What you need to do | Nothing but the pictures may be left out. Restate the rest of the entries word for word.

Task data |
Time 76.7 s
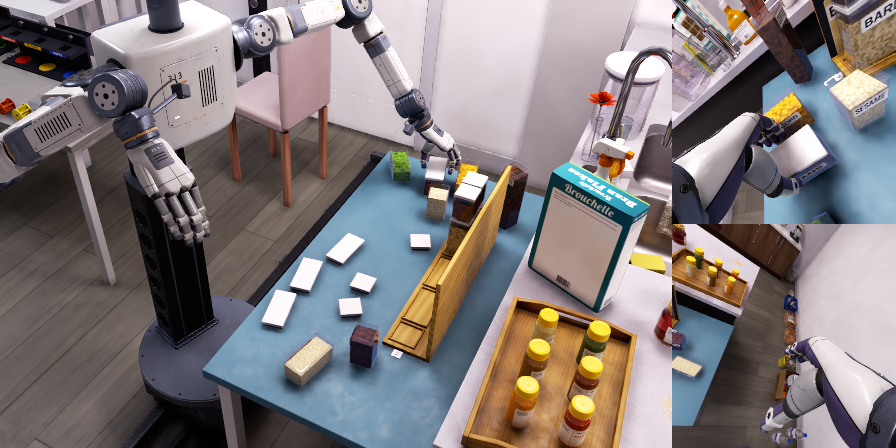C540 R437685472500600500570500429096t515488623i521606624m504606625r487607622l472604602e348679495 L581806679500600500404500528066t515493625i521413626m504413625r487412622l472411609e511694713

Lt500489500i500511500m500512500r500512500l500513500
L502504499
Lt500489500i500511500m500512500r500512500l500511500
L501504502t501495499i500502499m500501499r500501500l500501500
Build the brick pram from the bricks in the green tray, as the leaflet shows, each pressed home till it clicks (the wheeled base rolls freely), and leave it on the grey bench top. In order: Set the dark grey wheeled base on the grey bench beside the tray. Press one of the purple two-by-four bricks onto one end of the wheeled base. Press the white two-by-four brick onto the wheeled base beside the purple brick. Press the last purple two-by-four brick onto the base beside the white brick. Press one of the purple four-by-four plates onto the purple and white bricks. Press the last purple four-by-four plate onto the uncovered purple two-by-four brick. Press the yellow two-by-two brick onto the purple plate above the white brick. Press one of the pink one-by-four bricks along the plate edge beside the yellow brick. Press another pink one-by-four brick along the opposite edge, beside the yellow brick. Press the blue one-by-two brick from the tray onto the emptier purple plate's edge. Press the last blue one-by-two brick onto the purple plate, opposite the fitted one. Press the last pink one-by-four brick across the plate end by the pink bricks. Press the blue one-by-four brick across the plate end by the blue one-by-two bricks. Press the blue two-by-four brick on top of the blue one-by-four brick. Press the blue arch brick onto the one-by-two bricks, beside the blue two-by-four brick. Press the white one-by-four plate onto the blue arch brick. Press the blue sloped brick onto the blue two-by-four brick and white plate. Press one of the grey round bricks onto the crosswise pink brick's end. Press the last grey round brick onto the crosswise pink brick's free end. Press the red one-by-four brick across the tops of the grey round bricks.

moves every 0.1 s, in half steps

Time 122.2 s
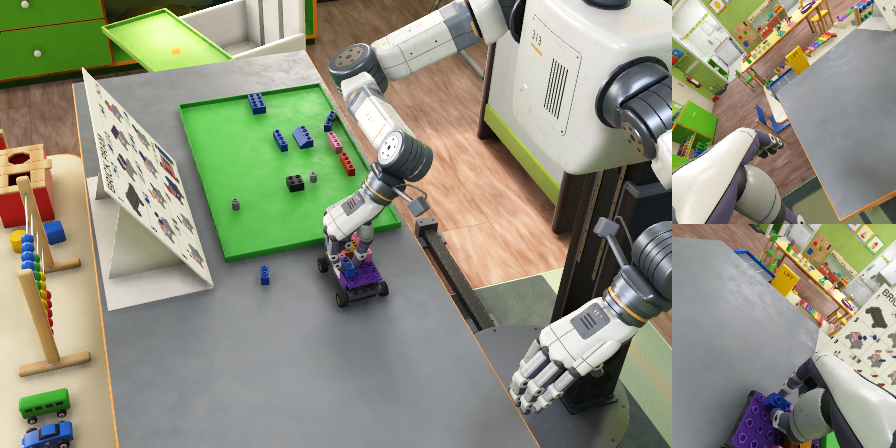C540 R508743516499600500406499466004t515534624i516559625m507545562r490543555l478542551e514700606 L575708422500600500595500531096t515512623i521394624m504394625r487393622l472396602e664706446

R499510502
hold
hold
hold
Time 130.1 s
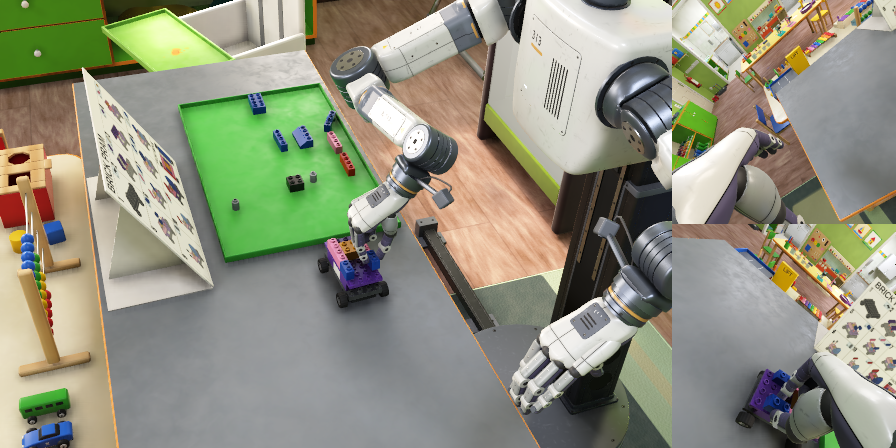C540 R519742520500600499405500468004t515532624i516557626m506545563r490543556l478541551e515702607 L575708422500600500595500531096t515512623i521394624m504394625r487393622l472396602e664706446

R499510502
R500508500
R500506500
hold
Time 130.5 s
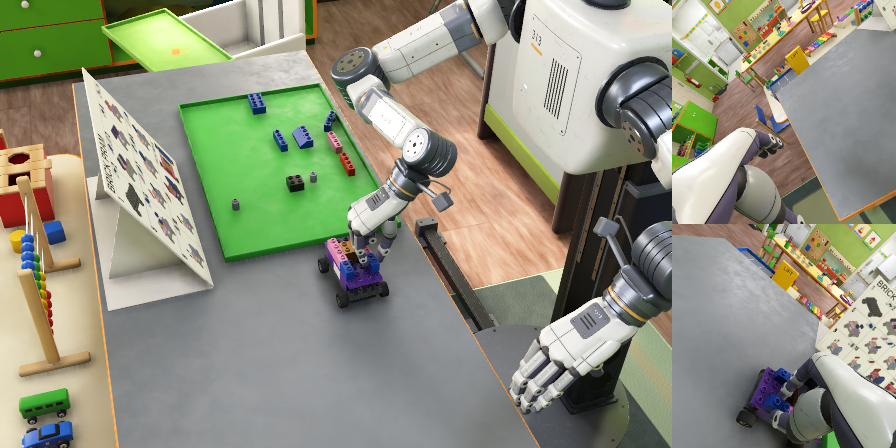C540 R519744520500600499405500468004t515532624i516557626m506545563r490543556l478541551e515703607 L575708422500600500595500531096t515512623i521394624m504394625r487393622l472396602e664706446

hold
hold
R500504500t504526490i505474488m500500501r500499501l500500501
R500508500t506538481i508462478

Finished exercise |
Time 76.7 s
C540 R437685472500600500570500429096t515488623i521606624m504606625r487607622l472604602e348679495 L581806679500600500404500528066t515493625i521413626m504413625r487412622l472411609e511694713

Lt500489500i500511500m500512500r500512500l500513500
L502504499
Lt500489500i500511500m500512500r500512500l500511500
L501504502t501495499i500502499m500501499r500501500l500501500
Build the brick pram from the bricks in the green tray, as the leaflet shows, each pressed home till it clicks (the wheeled base rolls freely), and leave it on the grey bench top. In order: Set the dark grey wheeled base on the grey bench beside the tray. Press one of the purple two-by-four bricks onto one end of the wheeled base. Press the white two-by-four brick onto the wheeled base beside the purple brick. Press the last purple two-by-four brick onto the base beside the white brick. Press one of the purple four-by-four plates onto the purple and white bricks. Press the last purple four-by-four plate onto the uncovered purple two-by-four brick. Press the yellow two-by-two brick onto the purple plate above the white brick. Press one of the pink one-by-four bricks along the plate edge beside the yellow brick. Press another pink one-by-four brick along the opposite edge, beside the yellow brick. Press the blue one-by-two brick from the tray onto the emptier purple plate's edge. Press the last blue one-by-two brick onto the purple plate, opposite the fitted one. Press the last pink one-by-four brick across the plate end by the pink bricks. Press the blue one-by-four brick across the plate end by the blue one-by-two bricks. Press the blue two-by-four brick on top of the blue one-by-four brick. Press the blue arch brick onto the one-by-two bricks, beside the blue two-by-four brick. Press the white one-by-four plate onto the blue arch brick. Press the blue sloped brick onto the blue two-by-four brick and white plate. Press one of the grey round bricks onto the crosswise pink brick's end. Press the last grey round brick onto the crosswise pink brick's free end. Press the red one-by-four brick across the tops of the grey round bricks.

moves every 0.1 s, in half steps

Time 122.2 s
C540 R508743516499600500406499466004t515534624i516559625m507545562r490543555l478542551e514700606 L575708422500600500595500531096t515512623i521394624m504394625r487393622l472396602e664706446

R499510502
hold
hold
hold
Time 130.1 s
C540 R519742520500600499405500468004t515532624i516557626m506545563r490543556l478541551e515702607 L575708422500600500595500531096t515512623i521394624m504394625r487393622l472396602e664706446

R499510502
R500508500
R500506500
hold
Time 130.5 s
C540 R519744520500600499405500468004t515532624i516557626m506545563r490543556l478541551e515703607 L575708422500600500595500531096t515512623i521394624m504394625r487393622l472396602e664706446

hold
hold
R500504500t504526490i505474488m500500501r500499501l500500501
R500508500t506538481i508462478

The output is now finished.